Rents for 1-storey terraced houses grew an average 3.2% in 3Q2019, slowing 0.11% compared with a year ago. Taman Tuan Huat registered the highest rental growth at 3.45% to RM1,500 per month, followed Taman Nelly Phase 9 (3.23% to RM1,600) and Taman Sri Kepayan (2.94% to RM1,750).
“The average gross yield for 1-storey terraced houses was 4.31%, down 0.2% compared with 3Q2018. The highest gross yield was seen at Taman Sri Kepayan at 4.47%, followed Taman Tuan Huat (4.29%) and Taman Nelly Phase 9 (4.17%),” says Max.

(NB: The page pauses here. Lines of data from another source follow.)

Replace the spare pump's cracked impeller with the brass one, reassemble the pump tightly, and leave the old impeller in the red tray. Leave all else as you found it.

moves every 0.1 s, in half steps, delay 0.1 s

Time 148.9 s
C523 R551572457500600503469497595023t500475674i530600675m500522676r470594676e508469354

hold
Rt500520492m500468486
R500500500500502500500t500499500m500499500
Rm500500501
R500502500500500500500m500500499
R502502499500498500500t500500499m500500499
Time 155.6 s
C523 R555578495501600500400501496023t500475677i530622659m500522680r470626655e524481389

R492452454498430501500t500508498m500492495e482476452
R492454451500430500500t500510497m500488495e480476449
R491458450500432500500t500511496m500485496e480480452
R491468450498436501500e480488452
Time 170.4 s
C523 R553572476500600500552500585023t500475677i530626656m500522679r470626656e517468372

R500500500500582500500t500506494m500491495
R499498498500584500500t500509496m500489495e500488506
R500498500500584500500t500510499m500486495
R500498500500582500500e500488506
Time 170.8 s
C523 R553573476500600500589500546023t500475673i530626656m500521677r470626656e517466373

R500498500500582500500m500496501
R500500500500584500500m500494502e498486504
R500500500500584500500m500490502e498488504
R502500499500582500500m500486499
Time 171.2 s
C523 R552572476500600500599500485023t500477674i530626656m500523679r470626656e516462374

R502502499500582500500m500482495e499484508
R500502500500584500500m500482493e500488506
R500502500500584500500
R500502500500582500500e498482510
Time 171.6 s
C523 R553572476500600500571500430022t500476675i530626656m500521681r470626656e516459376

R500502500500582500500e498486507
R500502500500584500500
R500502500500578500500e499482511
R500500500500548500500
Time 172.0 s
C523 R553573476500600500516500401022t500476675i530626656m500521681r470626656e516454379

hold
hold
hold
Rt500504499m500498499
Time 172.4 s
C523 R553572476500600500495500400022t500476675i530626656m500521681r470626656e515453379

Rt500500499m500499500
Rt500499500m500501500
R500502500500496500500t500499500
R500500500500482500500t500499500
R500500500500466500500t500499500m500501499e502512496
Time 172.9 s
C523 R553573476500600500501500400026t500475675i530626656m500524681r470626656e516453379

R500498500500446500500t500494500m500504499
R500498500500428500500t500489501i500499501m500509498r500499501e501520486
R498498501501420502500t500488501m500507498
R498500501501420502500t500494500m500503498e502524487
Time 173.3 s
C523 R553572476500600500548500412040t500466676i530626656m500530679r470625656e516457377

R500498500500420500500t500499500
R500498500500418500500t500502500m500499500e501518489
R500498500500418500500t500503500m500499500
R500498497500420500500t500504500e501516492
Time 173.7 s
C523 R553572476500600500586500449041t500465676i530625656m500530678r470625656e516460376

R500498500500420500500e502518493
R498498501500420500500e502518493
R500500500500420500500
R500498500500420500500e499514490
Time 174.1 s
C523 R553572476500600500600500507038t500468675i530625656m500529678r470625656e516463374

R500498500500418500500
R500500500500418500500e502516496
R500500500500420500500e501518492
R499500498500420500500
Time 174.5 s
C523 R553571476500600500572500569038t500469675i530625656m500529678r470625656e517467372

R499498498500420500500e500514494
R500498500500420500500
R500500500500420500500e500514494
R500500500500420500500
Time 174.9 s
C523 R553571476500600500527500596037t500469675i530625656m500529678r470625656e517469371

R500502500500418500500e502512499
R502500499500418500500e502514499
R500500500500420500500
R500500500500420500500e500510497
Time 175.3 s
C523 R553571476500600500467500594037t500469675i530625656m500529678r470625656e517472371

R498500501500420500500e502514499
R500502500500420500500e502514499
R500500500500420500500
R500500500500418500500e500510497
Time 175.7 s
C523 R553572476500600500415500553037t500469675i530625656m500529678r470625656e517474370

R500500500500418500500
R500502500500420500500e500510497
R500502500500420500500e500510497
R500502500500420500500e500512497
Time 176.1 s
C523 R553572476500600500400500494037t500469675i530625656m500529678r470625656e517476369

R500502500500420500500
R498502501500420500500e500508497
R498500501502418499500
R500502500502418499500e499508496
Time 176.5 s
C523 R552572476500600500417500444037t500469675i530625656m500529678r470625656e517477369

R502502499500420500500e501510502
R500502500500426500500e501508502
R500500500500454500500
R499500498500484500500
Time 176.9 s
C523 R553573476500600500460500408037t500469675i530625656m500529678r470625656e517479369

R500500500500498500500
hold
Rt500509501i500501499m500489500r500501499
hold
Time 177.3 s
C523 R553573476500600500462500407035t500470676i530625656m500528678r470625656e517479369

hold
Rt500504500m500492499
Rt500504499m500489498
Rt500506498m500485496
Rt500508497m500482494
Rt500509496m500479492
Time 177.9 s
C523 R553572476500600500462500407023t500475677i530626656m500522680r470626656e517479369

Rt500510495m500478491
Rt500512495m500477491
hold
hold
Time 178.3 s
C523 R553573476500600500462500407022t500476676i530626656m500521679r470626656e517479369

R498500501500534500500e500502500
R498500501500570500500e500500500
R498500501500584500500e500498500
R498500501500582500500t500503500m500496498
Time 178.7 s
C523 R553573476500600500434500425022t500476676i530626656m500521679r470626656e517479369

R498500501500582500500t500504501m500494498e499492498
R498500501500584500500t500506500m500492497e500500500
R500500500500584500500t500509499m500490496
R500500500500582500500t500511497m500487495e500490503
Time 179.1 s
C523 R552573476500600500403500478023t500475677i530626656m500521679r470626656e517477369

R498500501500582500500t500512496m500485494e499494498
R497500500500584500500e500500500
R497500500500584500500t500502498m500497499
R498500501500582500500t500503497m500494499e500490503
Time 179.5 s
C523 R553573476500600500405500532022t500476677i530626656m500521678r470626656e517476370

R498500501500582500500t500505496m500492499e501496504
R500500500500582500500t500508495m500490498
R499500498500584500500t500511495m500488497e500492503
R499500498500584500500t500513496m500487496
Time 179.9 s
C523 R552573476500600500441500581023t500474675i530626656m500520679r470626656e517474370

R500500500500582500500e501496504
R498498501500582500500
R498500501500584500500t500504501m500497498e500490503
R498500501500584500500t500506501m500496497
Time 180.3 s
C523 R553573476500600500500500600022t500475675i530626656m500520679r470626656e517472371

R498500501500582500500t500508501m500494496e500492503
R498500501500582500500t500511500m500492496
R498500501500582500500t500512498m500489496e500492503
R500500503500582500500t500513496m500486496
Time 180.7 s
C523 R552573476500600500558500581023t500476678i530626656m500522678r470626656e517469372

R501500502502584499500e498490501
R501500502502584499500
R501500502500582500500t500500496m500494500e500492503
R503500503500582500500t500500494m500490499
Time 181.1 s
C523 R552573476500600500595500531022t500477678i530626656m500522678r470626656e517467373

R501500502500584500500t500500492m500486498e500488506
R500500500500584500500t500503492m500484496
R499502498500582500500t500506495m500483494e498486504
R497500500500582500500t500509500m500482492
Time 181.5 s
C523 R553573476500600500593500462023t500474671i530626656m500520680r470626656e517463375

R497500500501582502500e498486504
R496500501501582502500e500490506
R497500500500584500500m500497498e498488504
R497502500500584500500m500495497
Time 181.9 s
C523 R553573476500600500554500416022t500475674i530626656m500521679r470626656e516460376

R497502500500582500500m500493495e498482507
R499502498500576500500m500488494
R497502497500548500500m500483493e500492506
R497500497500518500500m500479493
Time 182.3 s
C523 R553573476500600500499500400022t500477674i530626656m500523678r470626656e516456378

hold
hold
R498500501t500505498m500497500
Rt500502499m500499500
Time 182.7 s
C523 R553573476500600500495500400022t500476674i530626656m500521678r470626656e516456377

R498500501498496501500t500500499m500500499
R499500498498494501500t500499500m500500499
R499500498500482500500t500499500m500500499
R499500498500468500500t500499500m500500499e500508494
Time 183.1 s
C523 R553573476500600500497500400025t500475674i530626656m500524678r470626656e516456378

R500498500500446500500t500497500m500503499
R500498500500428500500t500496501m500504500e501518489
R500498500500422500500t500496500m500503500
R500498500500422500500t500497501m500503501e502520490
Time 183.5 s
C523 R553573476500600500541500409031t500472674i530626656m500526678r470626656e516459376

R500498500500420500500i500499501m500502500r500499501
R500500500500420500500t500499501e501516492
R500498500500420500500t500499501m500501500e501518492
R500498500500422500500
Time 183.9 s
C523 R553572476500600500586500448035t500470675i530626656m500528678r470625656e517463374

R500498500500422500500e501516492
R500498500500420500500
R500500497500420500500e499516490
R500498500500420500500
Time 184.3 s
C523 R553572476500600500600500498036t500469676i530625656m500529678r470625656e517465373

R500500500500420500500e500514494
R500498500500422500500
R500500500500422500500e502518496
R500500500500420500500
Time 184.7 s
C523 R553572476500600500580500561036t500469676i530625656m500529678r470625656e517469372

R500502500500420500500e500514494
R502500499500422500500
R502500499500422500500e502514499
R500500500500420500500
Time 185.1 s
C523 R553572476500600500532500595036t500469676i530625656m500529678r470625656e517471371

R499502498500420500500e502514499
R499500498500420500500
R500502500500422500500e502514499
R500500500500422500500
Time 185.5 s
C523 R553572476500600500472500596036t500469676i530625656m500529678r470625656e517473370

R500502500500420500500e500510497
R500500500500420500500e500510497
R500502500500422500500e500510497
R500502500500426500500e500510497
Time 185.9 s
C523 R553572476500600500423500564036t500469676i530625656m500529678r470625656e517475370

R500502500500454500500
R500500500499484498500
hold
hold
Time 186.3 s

For the condo segment of the monitor, there was no rental growth and some condos showed a drop in rates from the year before. Radiant Tower dropped 6.12% to RM1.77 psf per month, Alam Damai fell 5.88% to RM2.18 psf,
1 Borneo Condominium declined 5% to RM1.92 psf, Marina Court lost 2.86% to RM2.62 psf and The Peak Condominium 1.41% dropped to RM2.69 psf.
“The average gross yield for our condominium samples in 3Q2019 was 4.72%, down 0.27% from the average gross yield of 4.98% recorded in 3Q2018,” says Max. “The highest gross yield in 3Q2019 was registered 1 Borneo Condominium, at 5.62%. This was followed Marina Court (5.06%), Likas Square (4.99%), The Peak Condominium (4.82%), Jesselton Condominium (4.79%), Alam Damai (4.44%), Radiant Tower (4.33%) and Bayshore Condominium (3.68%).”